2. Rights holders who were shareholders on the Record Date and who fully exercised the rights they obtained in the primary subscription were entitled to an over-subscription privilege under which they may subscribe for additional shares of common stock at the Subscription Price. The shares of common stock shown on this Form 4 exclude the number of shares of common stock acquired pursuant to the over-subscription privilege to which the reporting person was entitled under the Rights Offering, which amount is still not determinable as of this date.
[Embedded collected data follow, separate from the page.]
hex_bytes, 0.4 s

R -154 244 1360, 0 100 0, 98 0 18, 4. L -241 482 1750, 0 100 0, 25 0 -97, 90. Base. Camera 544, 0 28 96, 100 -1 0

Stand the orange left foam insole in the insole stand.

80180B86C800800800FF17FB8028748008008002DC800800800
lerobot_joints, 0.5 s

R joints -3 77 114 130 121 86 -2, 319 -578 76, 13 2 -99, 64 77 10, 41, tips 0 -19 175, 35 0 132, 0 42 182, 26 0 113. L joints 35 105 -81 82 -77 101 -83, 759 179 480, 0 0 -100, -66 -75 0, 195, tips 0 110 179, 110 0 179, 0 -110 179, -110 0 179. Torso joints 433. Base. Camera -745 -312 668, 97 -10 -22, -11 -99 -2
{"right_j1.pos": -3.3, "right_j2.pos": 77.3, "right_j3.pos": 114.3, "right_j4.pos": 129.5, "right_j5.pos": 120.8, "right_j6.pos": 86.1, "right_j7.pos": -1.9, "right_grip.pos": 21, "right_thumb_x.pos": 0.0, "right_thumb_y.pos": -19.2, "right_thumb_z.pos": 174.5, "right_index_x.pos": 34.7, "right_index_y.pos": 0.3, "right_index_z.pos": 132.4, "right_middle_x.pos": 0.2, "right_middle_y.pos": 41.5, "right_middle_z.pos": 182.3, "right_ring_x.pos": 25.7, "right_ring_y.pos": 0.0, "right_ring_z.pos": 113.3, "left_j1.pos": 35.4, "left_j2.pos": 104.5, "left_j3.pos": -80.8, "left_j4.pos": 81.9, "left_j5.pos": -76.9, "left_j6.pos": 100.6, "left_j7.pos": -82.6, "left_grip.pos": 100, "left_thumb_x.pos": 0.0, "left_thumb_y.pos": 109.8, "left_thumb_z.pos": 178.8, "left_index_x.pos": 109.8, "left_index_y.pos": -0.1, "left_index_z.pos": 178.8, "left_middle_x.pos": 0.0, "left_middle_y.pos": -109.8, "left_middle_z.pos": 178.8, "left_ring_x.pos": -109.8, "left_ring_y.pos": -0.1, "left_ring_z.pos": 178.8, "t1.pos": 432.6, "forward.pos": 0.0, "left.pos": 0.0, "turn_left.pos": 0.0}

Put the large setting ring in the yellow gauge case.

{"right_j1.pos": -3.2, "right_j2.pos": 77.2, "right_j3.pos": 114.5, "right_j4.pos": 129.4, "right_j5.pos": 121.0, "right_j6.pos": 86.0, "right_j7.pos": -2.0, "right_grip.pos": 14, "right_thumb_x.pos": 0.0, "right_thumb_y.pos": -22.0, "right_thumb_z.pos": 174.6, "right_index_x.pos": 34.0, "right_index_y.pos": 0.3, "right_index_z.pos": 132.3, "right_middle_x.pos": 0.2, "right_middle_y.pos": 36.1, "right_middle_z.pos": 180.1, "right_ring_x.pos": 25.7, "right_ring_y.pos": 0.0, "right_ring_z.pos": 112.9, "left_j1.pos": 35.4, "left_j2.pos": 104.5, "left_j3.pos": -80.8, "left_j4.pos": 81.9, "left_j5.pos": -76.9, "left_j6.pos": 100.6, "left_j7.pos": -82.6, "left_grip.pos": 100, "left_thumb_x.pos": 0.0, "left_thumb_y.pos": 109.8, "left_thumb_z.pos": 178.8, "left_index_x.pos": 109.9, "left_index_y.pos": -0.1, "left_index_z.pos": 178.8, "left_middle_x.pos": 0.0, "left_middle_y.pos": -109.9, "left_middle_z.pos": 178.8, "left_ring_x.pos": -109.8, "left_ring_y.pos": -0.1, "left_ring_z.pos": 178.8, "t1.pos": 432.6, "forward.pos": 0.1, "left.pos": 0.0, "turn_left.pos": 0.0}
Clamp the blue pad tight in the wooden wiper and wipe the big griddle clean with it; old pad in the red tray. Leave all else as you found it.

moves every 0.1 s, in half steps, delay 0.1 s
3. Reflects the number of rights awarded pro rata by the Fund to its shareholders under the Rights Offering exempt under Rule 16a-9. Pursuant to the terms of the Rights Offering, rights holders are entitled to purchase one share of the Fund's common stock for every three rights held.
4. Rights holders were permitted to exercise rights at any time during the subscription period, which commenced on November 18, 2005 and which expired at 5:00 p.m., New York City time, on December 16, 2005.
/s/ Edward Y. Baker 12/20/2005
** Signature of Reporting Person Date
Reminder: Report on a separate line for each class of securities beneficially owned directly or indirectly.
* If the form is filed by more than one reporting person, see Instruction 4 (b)(v).
** Intentional misstatements or omissions of facts constitute Federal Criminal Violations See 18 U.S.C. 1001 and 15 U.S.C. 78ff(a).
Note: File three copies of this Form, one of which must be manually signed. If space is insufficient, see Instruction 6 for procedure.
Persons who respond to the collection of information contained in this form are not required to respond unless the form displays a currently valid OMB Number.